Man, I missed these idiots so much. It feels like forever since the last time we got any KONOSUBA content. I know we have the Megumi spinoff, but I don't think you can beat the comedic chops of these four idiots bouncing off each other. From the minute the episode started until the end, I had, at worst, a giant grin on my face, and at best, I was rolling on the floor. I greatly appreciate that the premiere didn't waste any time getting into the next wacky antic with little to no recap. There is a lingering tie to the movie that acts as the inciting incident for the story of this episode, but considering that it's predicated on a joke that still doesn't sit well with me to this day, I'm glad that it was kept vague and just moved along.

The plot of this episode is that Kazuma is fed up with the trauma he experienced in the movie. They got a nice reward by defeating Sylvia, but sure enough, things still find a way to go badly for Kazuma. I don't blame Kazuma for being frustrated. Despite being a lazy and lecherous teenager, he is still arguably the most sane person in the room compared to the rest of his companions. The skit revolving around the plant mimic monster perfectly summarizes why these guys worked as a comedy group.
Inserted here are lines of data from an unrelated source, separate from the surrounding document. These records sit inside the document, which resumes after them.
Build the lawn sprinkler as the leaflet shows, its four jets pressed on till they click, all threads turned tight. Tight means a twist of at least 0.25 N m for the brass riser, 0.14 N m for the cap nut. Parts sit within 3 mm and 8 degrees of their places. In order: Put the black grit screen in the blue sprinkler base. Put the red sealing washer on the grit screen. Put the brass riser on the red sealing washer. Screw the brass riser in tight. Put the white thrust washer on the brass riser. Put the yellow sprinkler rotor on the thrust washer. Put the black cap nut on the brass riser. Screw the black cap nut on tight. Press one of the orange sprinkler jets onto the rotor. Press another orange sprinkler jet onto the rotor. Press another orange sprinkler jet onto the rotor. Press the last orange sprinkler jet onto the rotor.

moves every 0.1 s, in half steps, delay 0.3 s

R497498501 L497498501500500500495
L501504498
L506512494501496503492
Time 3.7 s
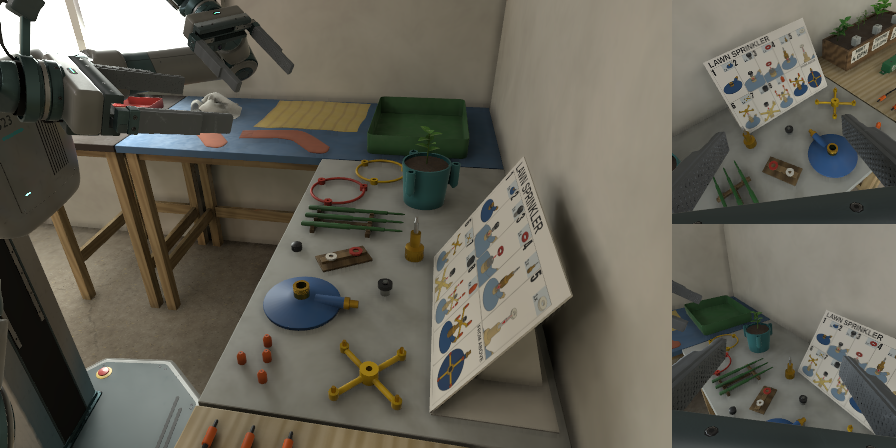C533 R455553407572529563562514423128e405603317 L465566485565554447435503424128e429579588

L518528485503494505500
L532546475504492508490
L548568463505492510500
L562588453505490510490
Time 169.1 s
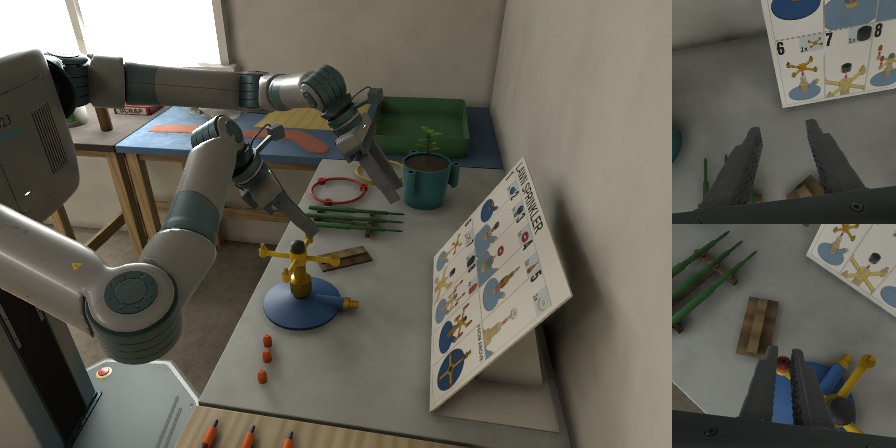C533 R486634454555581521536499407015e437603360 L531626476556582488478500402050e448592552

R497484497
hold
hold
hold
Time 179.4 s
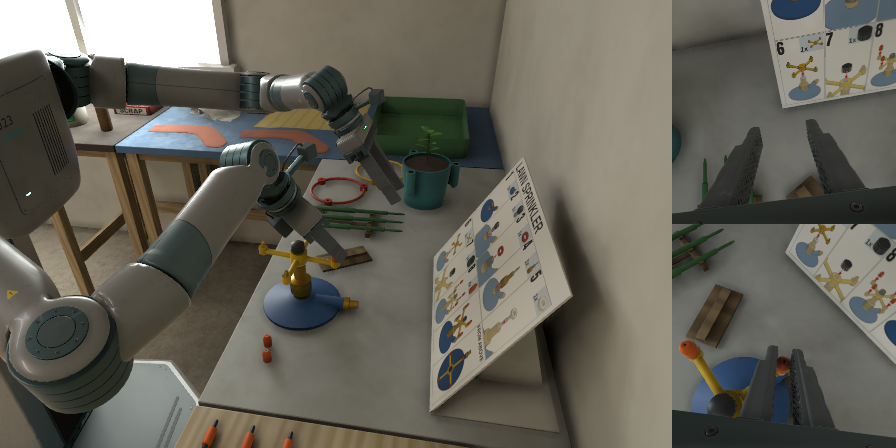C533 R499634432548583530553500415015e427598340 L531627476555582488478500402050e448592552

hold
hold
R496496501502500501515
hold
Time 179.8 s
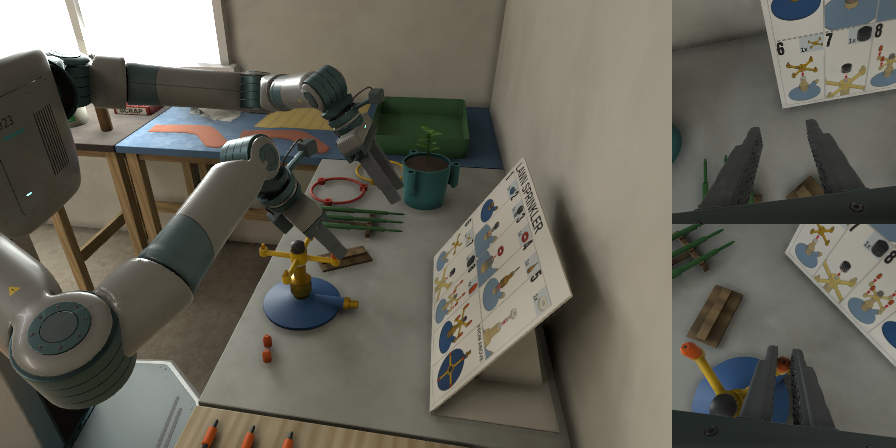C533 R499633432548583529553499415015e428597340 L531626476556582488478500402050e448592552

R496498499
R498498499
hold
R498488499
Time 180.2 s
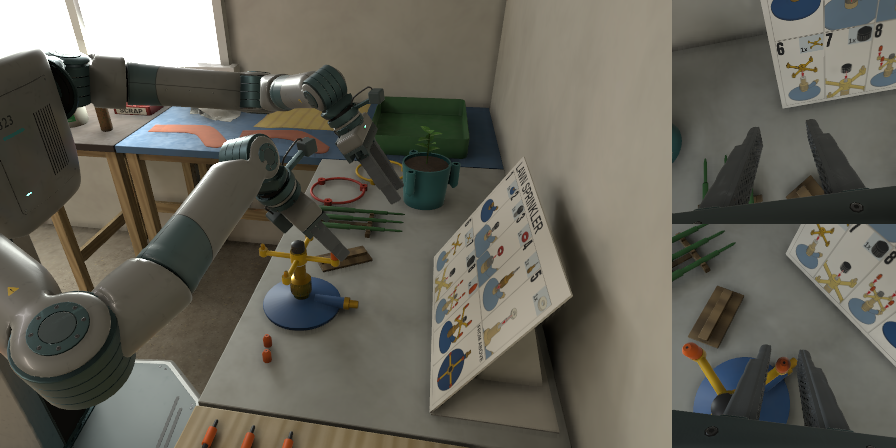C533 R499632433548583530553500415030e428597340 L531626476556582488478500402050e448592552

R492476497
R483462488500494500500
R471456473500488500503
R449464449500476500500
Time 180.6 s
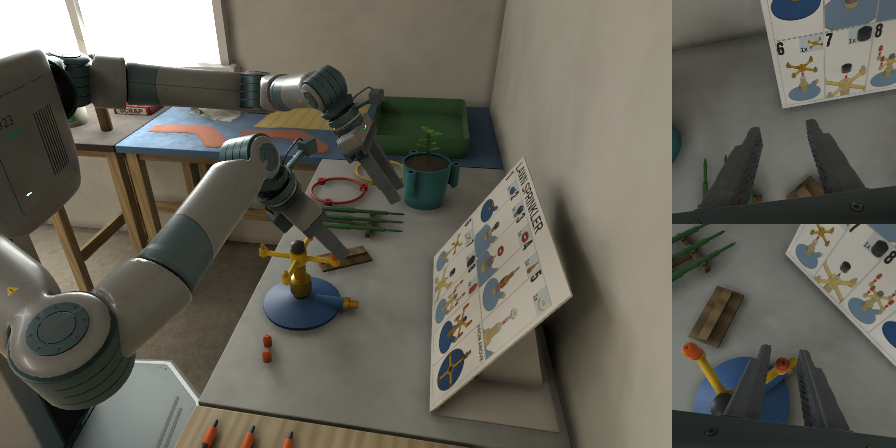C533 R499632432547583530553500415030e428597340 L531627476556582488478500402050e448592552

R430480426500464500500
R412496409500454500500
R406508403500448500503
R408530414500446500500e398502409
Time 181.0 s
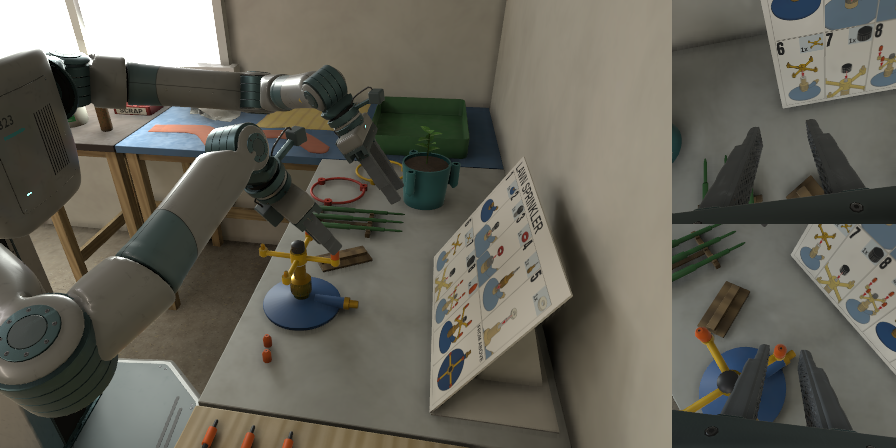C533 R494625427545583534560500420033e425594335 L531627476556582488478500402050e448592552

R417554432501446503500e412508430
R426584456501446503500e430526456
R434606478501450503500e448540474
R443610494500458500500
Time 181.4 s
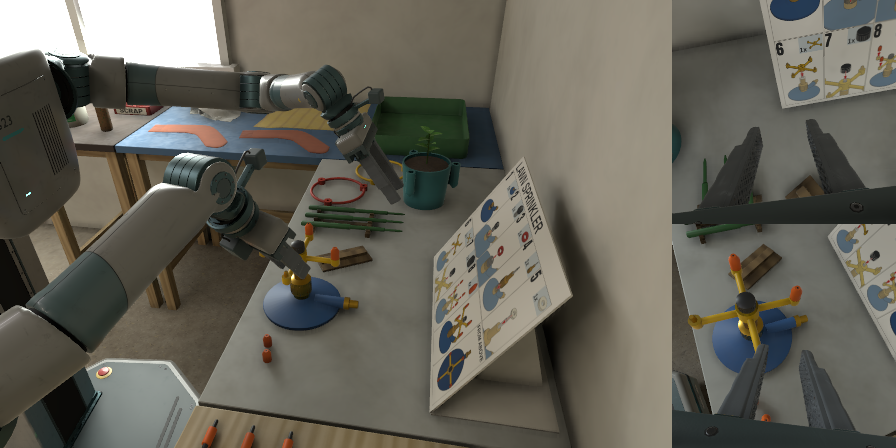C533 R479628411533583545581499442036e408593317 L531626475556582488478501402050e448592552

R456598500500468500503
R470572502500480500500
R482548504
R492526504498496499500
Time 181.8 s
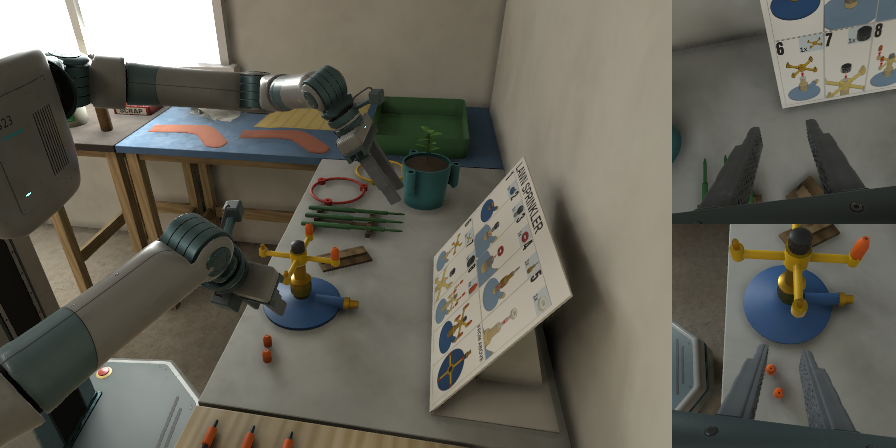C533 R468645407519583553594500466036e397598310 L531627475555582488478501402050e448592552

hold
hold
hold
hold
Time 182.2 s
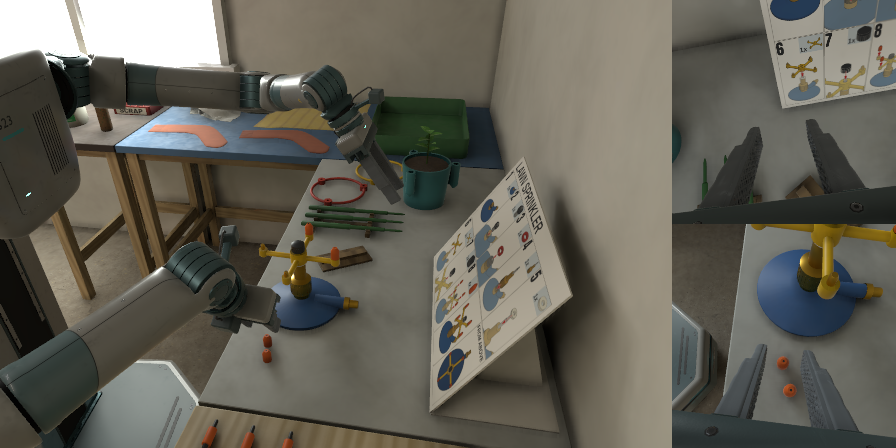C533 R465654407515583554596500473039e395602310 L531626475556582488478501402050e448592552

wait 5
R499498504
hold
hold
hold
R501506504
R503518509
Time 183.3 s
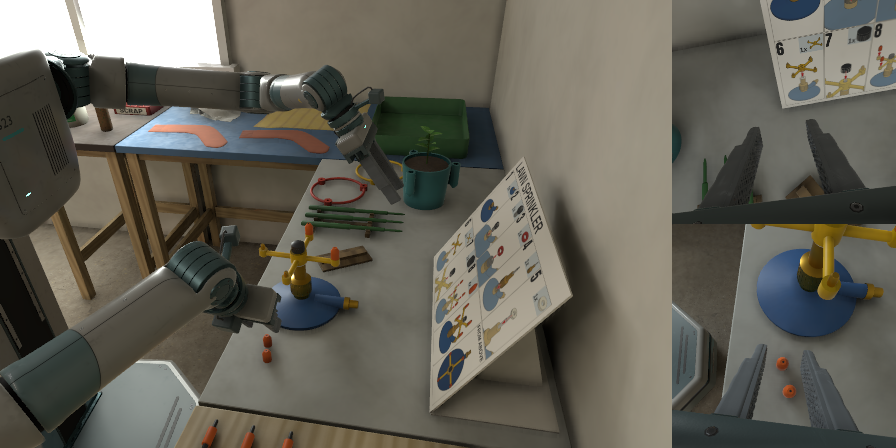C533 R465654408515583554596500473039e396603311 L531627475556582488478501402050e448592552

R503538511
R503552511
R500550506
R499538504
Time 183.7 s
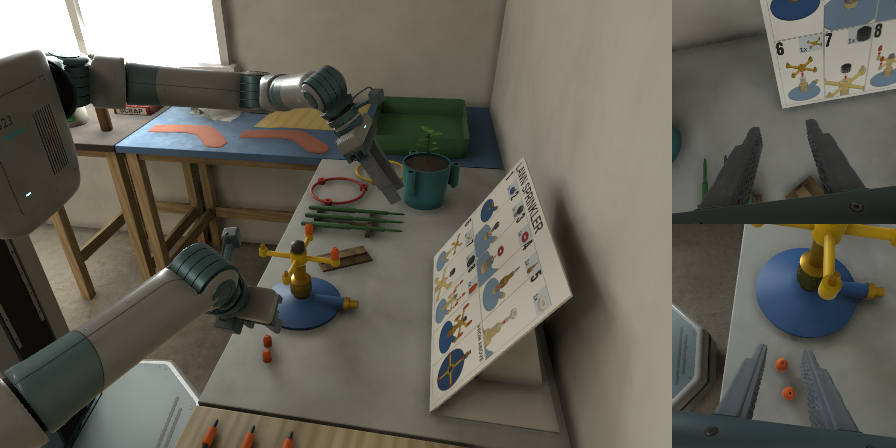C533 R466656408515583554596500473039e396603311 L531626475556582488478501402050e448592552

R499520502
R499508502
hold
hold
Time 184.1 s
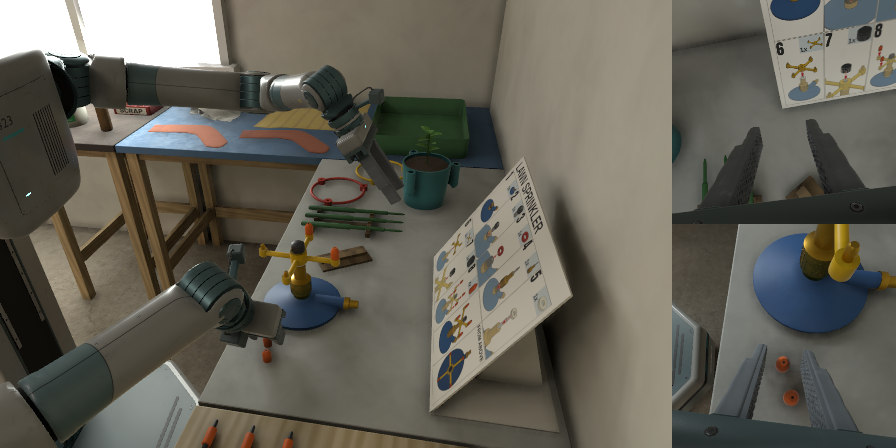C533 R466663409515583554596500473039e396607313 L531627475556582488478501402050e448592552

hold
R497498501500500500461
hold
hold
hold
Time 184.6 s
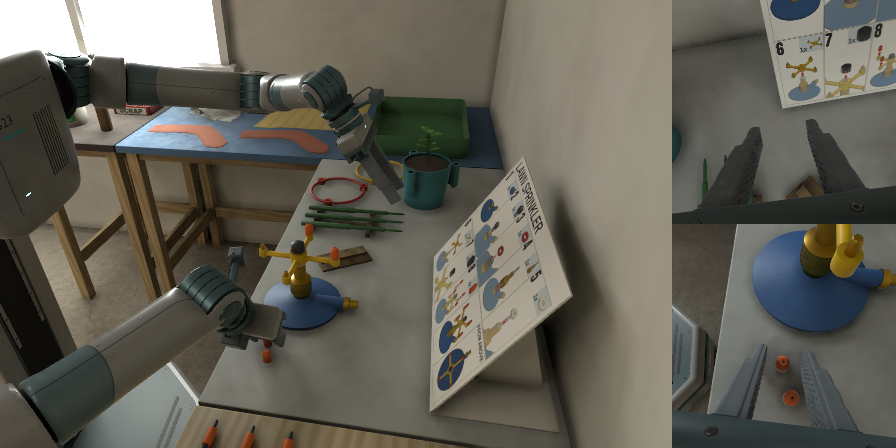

You have Kazuma trying to get everybody under control while the three girls find themselves in trouble. He tries to go along with their craziness, only to be the primary one disillusioned by everything happening. I like that he gave up on his journey to be a monk because he was just so disappointed after seeing through the plant mimic's act.

I was waiting for that twist for the entire skit because that's just how the show has trained me at this point, but I still laughed because of how the animation and voice acting elevate many of the show's comedic bits. The actors are screaming at the top of their lungs, and the facial animations are the perfect blend of fluid and goofy. There's also a snappiness here that I don't think has been emulated by that many other comedy series lately. If anything, we've seen a rise in a lot of action shows in the past few years, so seeing something with this pacing land consecutive jokes in such succession feels perfect.

I can watch twelve episodes like this and not get bored, but I'm curious to see if there are other overarching setups. It was nice to hear Kazuma talk a little bit about what his life was like back home, and this new diplomatic situation that he finds himself in sounds like it'll be interesting. But I'm curious whether there will be a follow-up on the relationship between Kazuma and Megumi. Those two seemed to be developing a budding romance the last time we saw them, and there are hints of that still being the case here, even if it did result in a punchline. I'd like to see that romance blossom at least a little bit to satisfy the romantic comedy appreciator in me, as well as the comedic possibilities.

Disclosure: Kadokawa World Entertainment (KWE), a wholly owned subsidiary of Kadokawa Corporation, is the majority owner of Anime News Network, LLC. One or more of the companies mentioned in this article are part of the Kadokawa Group of Companies.